The Chakrabarty group have been conducting research focusing on the following themes. Please click on the hyperlinks to read more!
Our lab actively participates in field campaigns to measure the optical properties of atmospheric brown carbon from wildfires, biomass burnings, and industrial emissions and collects particle samples for offline analyses on their refractive indices, morphologies, and homogeneities. In addition to field studies, we also investigate optical and physical properties of biomass burning aerosols from the combustion of different types of biomass fuels under controlled laboratory conditions.
We constrain aerosol-radiation interactions in the atmosphere and the cryosphere by estimating direct forcing efficiencies and radiative forcing. We incorporate field and laboratory optical property data in our models and utilize tools such as libRadtran, SNICAR and WRF-Chem. Our studies have previously covered radiative forcing due to brown carbon aerosols from the burning of boreal peatlands. Recent work has focused on predictions of snow surface radiative forcing due to dark brown carbon deposition from wildfires.
We leverage the fundamental principles of physics to create diverse shapes for atmospheric aerosol particles. We subsequently apply a range of computational methods such as the Discrete-dipole approximation (DDA), Multiple sphere T-Matrix method (MSTM), and Mie Theory to compute the optical properties of individual aerosol particles. These single particle optical properties are then utilized in Radiative Transfer simulations conducted on regional and global scales.
The lab continues to work on the development of instrumentation for the measurement of aerosol optical properties. Instruments include photoacoustic spectrometers to measure aerosol absorption using first principles and also an asymmetry parameter monitor. These in-house designed instrumentation are regularly used for field campaigns and lab-based emission measurements. Using the measurements, we also develop techniques to correct filter-based absorption measurements that suffer from artefacts that are difficult to predict.
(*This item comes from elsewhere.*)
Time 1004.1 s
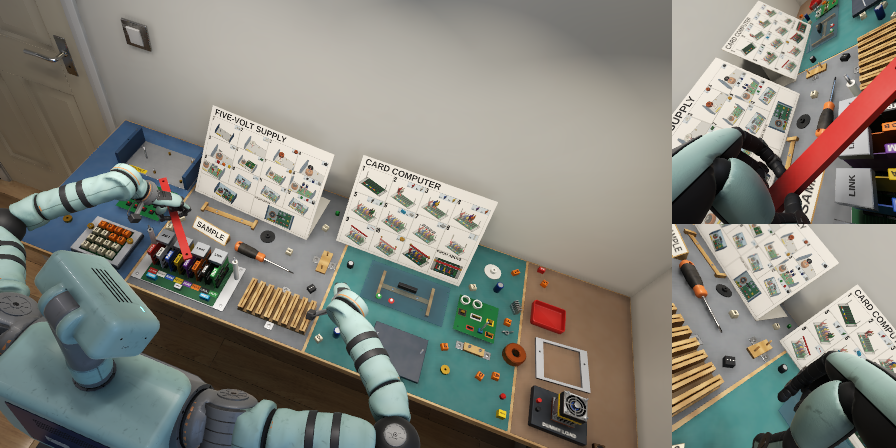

The group develops easy-to-use software packages to model aerosol optical properties at varying levels of complexity. These include properties of spherical particles using Mie theory (PyMieScatt) and also of complex fractal shapes using the Discrete Dipole Approximation (pyBCabs).
The group develops novel techniques to manufacture materials for application to industry. This includes an understanding of fundamental processes, for example, the novel kinetics of aerosol-to-gel transitions to develop a method to manufacture aerosol gels like titania and silica using a novel flame synthesis technique.
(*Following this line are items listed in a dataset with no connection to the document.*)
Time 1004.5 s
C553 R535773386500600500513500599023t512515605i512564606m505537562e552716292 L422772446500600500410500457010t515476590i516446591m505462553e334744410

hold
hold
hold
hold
The Chakrabarty Group, in collaboration with the Washington University School of Medicine, are working on the development of quick and adaptable diagnostic tools for disease management during the COVID-19 pandemic. One project was on designing a Breath Aerosol Analyzer testing platform with potent applications for swift and accurate mass testing. We integrated an affordable collection device to sample patient breath aerosols and an ultrasensitive Micro-Immunoelectrode (MIE) Biosensor for detecting SARS-CoV-2 viral particles in exhaled breath.
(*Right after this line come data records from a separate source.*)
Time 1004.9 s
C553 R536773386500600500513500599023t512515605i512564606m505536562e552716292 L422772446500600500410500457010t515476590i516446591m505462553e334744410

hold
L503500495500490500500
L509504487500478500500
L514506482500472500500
COVID-19 is a disease caused by Severe Acute Respiratory Syndrome Coronavirus 2 (SARS-CoV-2) that is primarily transmitted through aerosols. The rapid detection of the virus in real-time can help slow down the spread of the disease. Our team has developed a highly efficient bioaerosol sampler using wet cyclone sampling technology that can continuously monitor and sample airborne viruses. In collaboration with Dr. John Cirrito and Dr. Carla Yuede from the WashU School of Medicine, we have coupled this high flow biosampler with a llama-derived nanobody-based micro-immunoelectrode (MIE) biosensor that specifically targets the SARS-CoV-2 spike protein.
We are developing a system that allows mice to move freely while being exposed to particulate matter (PM) chemical components. This will help us investigate the potential link between PM and Alzheimer’s disease (AD) markers. We are using a state-of-the-art, real-time microdialysis setup and collaborating with Dr. John Cirrito and Dr. Carla Yuede from the WashU School of Medicine to design a mouse model that will enable us to study the effects of controlled PM exposure on AD biomarkers.
The lab is involved in modelling the spread of infectious diseases like SARS-CoV-2 to study the effect of ambient aerosol particles and possible implications to environmental justice. Another study involved modelling tics that exhibit fractality – lack black carbon – which can aid the monitoring of its severity.